他垂着头,看似认了命,可那双眼睛,在昏暗中,却亮得惊人。
焚骨香的后劲,已经过了大半。
他淬髓境的肉身,远不是寻常武者能比的。
那香,能放倒普通人,却只能压他一时,早在被押进地牢的路上,他就悄悄运起水府诀,一点点把那股酸麻逼出了体外。
他只是不动声色。
崔要留他活到七月十五,那他就有的是时间,把崔的底,一件一件摸出来。
那天夜里,崔亲自来了一趟地牢。
他站在铁栏外,居高临下地看着沈七,开口就问珠子:“那珠子,你藏在哪了?交出来,本座可以考虑,留姜坛主一命。”
沈七垂着头,装出一副又惊又怕的模样,颠三倒四地答:“副、副教主,小的身上,当真没有什么珠子。小的就是个替人养马的,那珠子是教主的东西,小的哪敢碰啊……”

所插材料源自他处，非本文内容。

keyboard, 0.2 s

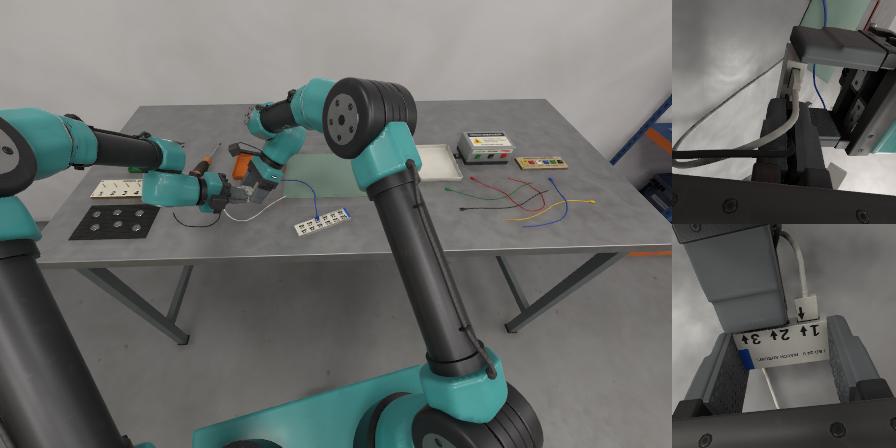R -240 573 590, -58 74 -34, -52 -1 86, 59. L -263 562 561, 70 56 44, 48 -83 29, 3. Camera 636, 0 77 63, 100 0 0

“还敢嘴硬。”崔冷笑,一挥手,让人把一只木匣扔进牢里,“这是本座从你包袱里搜出来的。里面装的是什么,还用本座替你念?”
沈七心头一紧,抬眼看去——那是他盛珠子用的空匣。
他面上却只做出茫然的样子:“这、这不是小的的……副教主,小的冤枉啊。”
崔盯着他看了半晌,忽然笑了:“嘴硬是吧,无妨。你只管藏着。等本座把姜坛主的脑袋,挂到庄门口,看你还能藏几时。”
他说完,转身就走。
沈七望着他的背影,心里那根弦,却悄悄松了半分。
他看出来了,崔急了。
崔若是真能把他怎么样,早动手了;可崔如今只敢拿血手姜要挟、只敢在嘴上放狠话,说明崔眼下既没找着珠子,也不敢真动他,还指望着七月十五,用他的血开坛。
崔越急,就越说明那个让崔坐立难安的变数——教主。
快来了。
他正盘算着,铁门上的小窗,忽然被人从外头拨开一道缝。
一只素白的手,极快地探了进来,在门缝里放下一样东西,又极快地缩了回去。
沈七心头一跳,低头一看,门缝下静静躺着一枚铁扳指。
血手姜的。
扳指内侧,缠着一小圈极细的丝线,线上绑着一张纸条。
沈七屏住呼吸,借着那豆灯火,一字一字地看。
纸条上,只有两行字:
“崔怕教主回来,比怕你死还怕。他把你关在地牢,是想在教主回来前,用你的血炼成东西跑路。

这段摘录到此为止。